Don’t know the guy, but he does seem to have been pretty consistent with the anti-lockdown stuff since 2020:
March 2020: With the economy collapsing, can Britain actually afford to do whatever it takes to defeat this virus?
I have got myself into trouble on social media for making a variation of the following point, so I must choose my words carefully. We are already at a point where the immediate and no doubt lasting economic costs of Covid-19 are out of all proportion to the distress of the disease itself.
April 2020: For and against: should we lift the lockdown to save the economy?
October 2020: Where’s the lockdown exit strategy? Er… there isn’t one
So are we forever to remain incarcerated in a cycle of one lockdown after another? That’s plainly no kind of a sustainable solution. To the extent that the Government has a strategy, it seems to be this; keep on hugging public opinion, which still largely backs the lockdown approach, until it changes. Rising unemployment and a miserable Christmas will bring people to their senses soon enough.
Eventually, the world will have to get used to the presence of Covid. Complete eradication looks unlikely any time soon. So people will just have to learn to adapt their lives around it accordingly.

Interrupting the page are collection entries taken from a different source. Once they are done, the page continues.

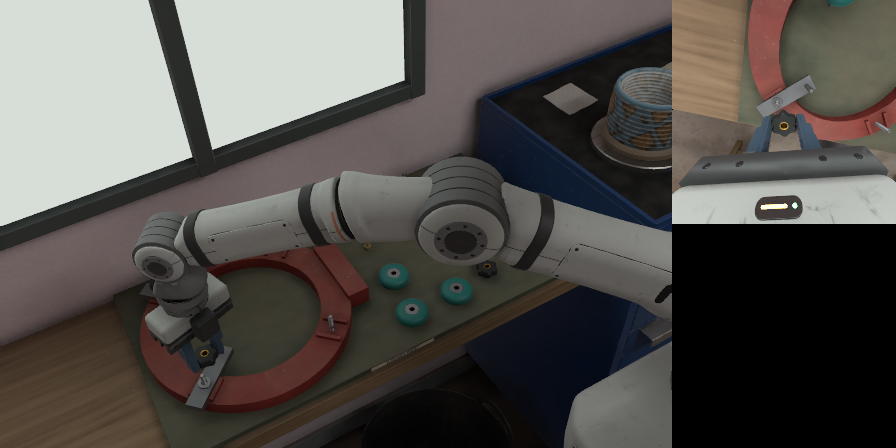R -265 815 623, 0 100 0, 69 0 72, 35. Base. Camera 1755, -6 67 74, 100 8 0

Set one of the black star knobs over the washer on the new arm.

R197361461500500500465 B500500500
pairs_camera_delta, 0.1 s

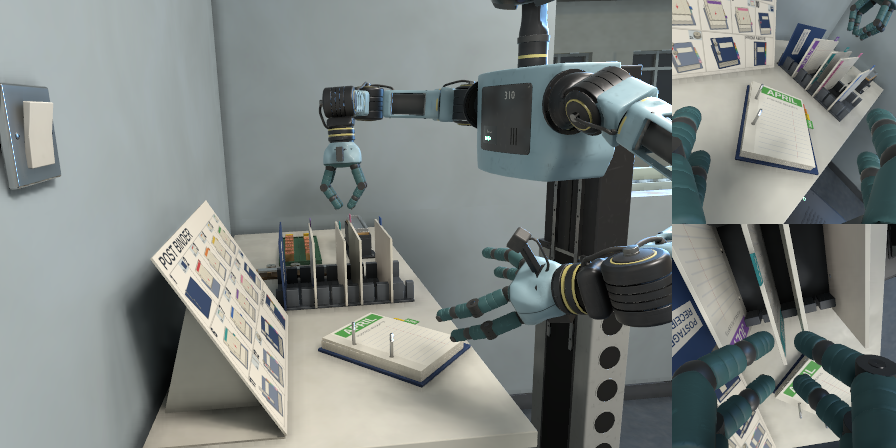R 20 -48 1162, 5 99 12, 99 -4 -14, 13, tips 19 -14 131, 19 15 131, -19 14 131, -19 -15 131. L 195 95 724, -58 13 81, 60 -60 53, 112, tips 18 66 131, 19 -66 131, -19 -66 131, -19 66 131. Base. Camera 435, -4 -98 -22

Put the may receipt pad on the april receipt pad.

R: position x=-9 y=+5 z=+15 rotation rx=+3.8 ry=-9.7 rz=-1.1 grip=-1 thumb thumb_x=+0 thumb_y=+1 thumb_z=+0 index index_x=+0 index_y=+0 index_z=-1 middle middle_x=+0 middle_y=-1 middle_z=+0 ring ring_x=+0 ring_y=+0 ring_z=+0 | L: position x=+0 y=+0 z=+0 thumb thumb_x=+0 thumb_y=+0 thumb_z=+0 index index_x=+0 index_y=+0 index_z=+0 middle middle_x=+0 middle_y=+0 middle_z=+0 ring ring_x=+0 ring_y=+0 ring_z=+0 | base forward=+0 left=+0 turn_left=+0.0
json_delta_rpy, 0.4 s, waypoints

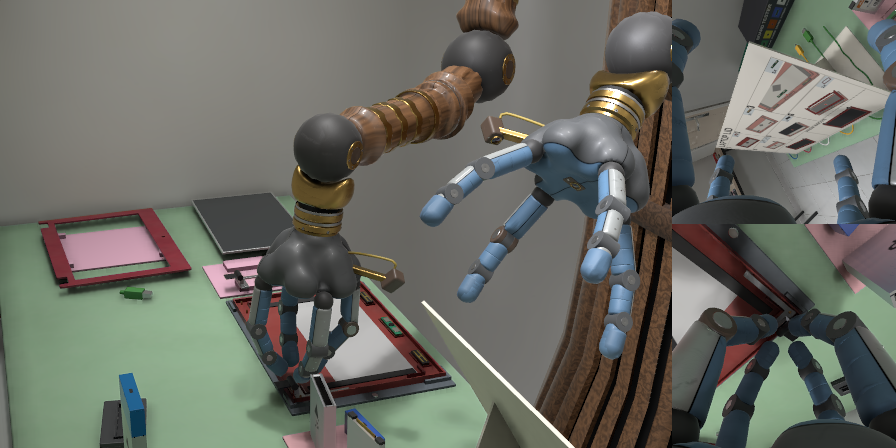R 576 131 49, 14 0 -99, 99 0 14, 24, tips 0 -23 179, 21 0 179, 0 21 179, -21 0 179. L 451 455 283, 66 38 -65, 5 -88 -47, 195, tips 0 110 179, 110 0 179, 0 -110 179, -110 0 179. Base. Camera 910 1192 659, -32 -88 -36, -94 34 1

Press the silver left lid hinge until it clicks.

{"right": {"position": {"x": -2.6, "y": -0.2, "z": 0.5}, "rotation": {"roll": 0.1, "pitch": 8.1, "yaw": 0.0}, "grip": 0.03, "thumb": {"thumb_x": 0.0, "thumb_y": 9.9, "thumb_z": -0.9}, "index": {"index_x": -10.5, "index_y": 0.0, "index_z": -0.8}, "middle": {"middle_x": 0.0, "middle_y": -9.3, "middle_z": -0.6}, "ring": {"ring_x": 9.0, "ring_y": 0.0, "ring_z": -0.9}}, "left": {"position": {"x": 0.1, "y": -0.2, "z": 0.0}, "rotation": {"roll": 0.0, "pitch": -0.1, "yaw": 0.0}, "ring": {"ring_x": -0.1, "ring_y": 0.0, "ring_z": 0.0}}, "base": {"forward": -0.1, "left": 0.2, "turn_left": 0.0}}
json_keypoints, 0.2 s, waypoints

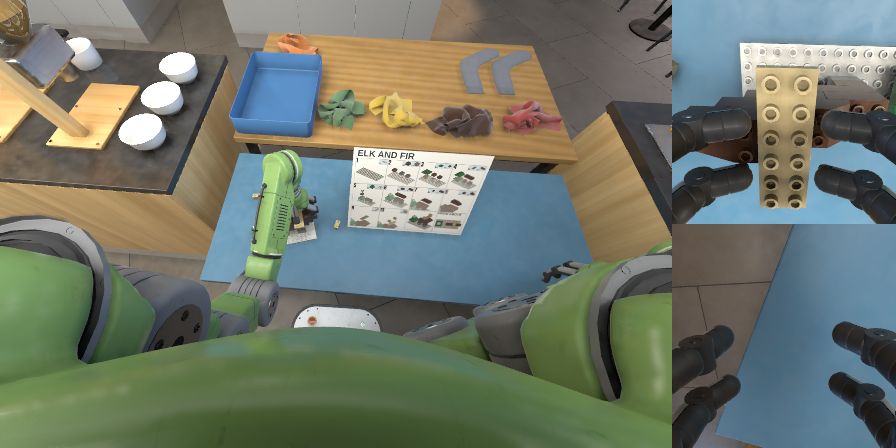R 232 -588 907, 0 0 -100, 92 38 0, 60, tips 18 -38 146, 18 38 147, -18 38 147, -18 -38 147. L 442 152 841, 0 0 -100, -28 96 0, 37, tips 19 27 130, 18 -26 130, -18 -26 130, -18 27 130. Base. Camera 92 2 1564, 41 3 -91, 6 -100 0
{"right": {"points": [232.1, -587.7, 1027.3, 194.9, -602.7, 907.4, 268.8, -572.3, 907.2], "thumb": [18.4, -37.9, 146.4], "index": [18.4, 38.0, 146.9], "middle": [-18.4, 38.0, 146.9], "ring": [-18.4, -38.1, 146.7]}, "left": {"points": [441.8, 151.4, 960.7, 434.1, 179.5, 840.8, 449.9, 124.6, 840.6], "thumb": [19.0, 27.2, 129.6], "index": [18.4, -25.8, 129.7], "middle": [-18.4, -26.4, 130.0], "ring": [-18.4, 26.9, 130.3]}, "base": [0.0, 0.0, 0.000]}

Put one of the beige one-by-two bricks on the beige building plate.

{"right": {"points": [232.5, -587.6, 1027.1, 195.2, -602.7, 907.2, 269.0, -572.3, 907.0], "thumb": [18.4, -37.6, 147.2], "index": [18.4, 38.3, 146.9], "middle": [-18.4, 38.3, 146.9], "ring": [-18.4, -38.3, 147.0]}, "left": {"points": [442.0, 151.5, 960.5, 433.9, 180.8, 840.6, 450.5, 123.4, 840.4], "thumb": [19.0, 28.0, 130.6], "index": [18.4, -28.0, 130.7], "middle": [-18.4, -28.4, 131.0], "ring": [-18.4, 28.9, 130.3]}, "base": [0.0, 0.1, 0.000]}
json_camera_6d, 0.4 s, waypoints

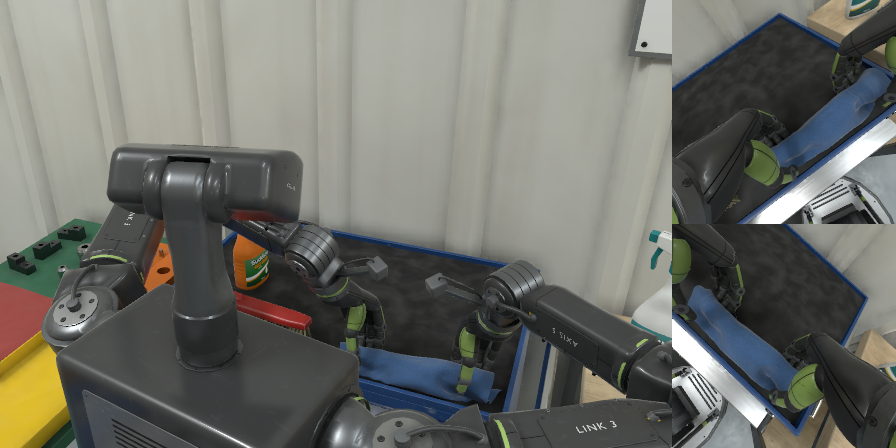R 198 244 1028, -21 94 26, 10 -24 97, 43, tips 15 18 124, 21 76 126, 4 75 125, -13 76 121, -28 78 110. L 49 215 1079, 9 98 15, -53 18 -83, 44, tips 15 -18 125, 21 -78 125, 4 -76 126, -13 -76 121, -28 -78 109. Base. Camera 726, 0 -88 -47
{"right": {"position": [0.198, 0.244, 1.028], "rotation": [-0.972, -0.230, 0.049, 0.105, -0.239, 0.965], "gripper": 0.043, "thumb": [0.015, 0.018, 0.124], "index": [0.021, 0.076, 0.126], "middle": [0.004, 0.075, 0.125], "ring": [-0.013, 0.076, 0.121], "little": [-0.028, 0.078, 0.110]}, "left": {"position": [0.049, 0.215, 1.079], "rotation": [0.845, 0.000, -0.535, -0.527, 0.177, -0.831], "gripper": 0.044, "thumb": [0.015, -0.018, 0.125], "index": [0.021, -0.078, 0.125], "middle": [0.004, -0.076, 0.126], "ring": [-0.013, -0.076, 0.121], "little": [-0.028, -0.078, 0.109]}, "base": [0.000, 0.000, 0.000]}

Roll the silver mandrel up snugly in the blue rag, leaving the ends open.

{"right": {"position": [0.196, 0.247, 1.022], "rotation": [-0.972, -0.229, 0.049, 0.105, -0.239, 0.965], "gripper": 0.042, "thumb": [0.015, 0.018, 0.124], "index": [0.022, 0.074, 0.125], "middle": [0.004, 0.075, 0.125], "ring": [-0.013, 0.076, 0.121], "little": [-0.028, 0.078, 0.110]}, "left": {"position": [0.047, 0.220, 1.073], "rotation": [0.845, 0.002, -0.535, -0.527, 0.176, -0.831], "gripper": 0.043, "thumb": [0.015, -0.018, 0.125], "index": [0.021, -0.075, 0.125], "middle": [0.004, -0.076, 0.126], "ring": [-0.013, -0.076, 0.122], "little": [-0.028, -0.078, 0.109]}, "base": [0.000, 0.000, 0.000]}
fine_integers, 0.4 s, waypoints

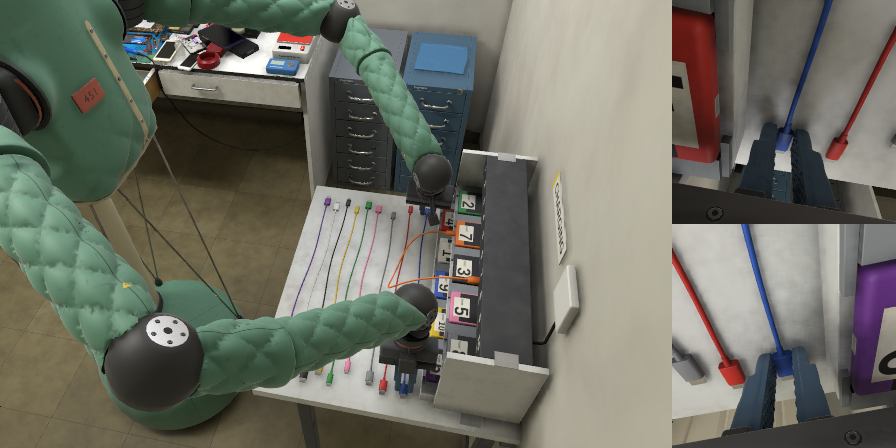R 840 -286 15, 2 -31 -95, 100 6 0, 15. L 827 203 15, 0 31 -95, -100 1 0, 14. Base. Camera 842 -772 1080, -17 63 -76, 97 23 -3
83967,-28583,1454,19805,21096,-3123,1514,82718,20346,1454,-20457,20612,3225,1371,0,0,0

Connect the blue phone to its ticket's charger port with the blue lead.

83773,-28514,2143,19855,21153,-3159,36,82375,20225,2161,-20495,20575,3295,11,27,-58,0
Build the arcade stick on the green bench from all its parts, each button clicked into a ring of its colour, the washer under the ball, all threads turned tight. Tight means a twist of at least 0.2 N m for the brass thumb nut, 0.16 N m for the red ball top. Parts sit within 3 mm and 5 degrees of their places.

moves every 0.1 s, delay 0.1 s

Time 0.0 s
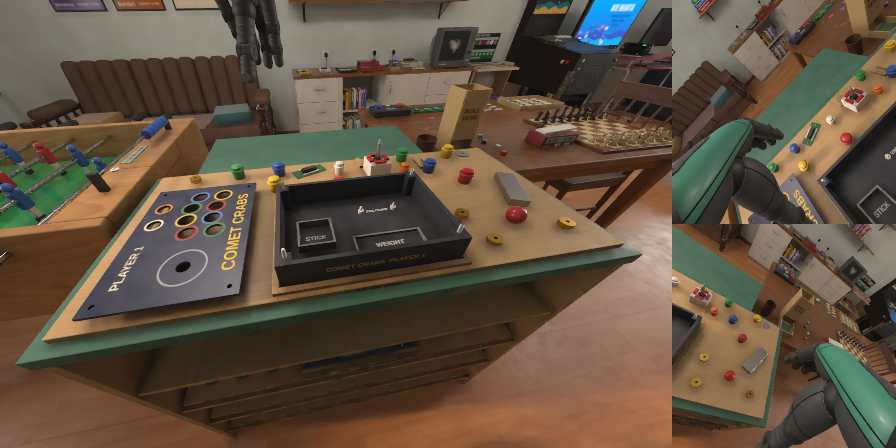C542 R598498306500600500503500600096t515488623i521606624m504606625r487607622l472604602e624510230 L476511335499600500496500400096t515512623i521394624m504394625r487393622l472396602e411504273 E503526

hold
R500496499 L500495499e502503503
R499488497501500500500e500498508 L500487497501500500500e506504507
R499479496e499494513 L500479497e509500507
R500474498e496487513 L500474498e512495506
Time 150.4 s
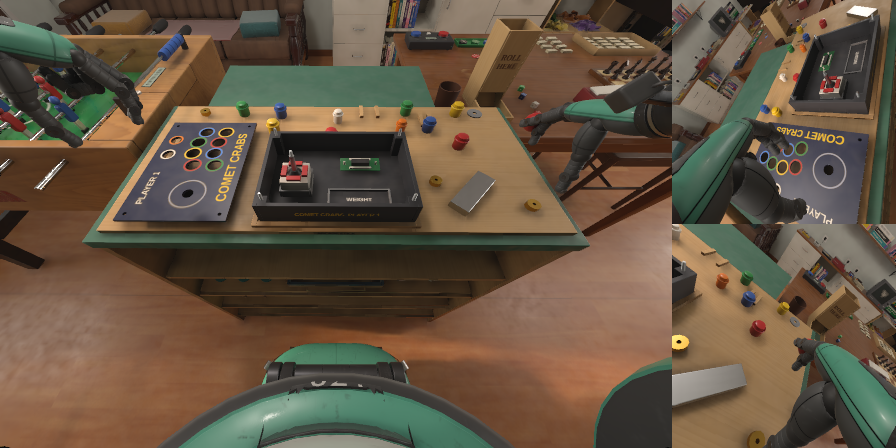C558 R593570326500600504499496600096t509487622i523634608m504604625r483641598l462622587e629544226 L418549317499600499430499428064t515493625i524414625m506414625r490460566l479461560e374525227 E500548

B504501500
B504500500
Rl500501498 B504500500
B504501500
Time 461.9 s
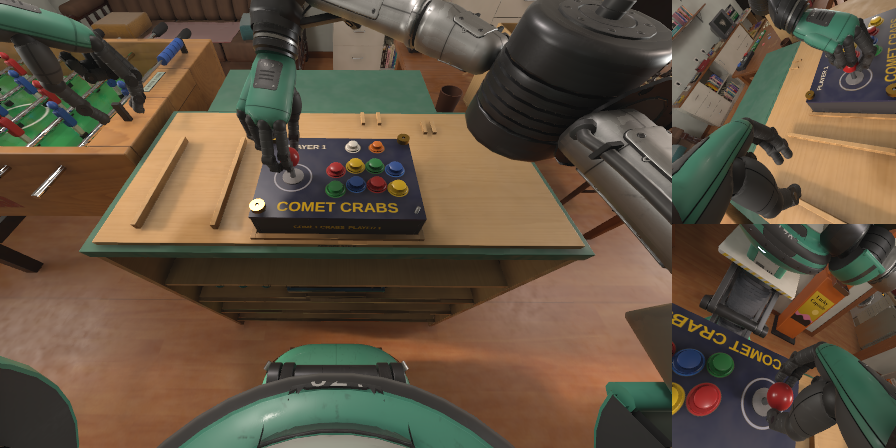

One thing is for sure; to carry on like this, with one wave of restriction after another, is just slow death by a thousand cuts.
November 2020: On all fronts, Covid is making a fool of our Western democracies
This will take decades to work off, and threatens to eat deep into government expenditure on other things in the event of any appreciable rise in interest rates.
Rewind 40 years to when the extraordinary economic windfall of then bountiful supplies of North Sea oil fell into Britain’s lap. For several decades, this helped plug the hole in the current account and budget deficit, but was otherwise just frittered away, leaving no lasting benefit to speak of.
Well, Covid is the reverse of this good fortune squandered story. The wounds the pandemic is inflicting on the public finances will take decades to heal. There was no lasting beneficial effect from North Sea oil for the public finances; unfortunately, Covid promises lasting negative ones.
December 2020: We must never repeat the staggering global $6 trillion cost of lockdown
No Western country has emerged well from the Covid crisis, but the UK’s record has been particularly poor, shamefully so in some respects; Britain’s fatality rate is among the highest in the OECD, its recession one of the deepest, and its forecast recovery one of the slowest.
To be fair, the UK has done better than many others in protecting employment, it has been swift to approve new treatments and vaccines, and in a rare sign of forward thinking, it has secured what appear to be adequate supplies of the most promising vaccines. There is still therefore some chance of redemption.
But otherwise it’s been just one costly wrong turn after another, starting with the most basic of the lot – failure to articulate a coherent, evidence-based approach to crisis management.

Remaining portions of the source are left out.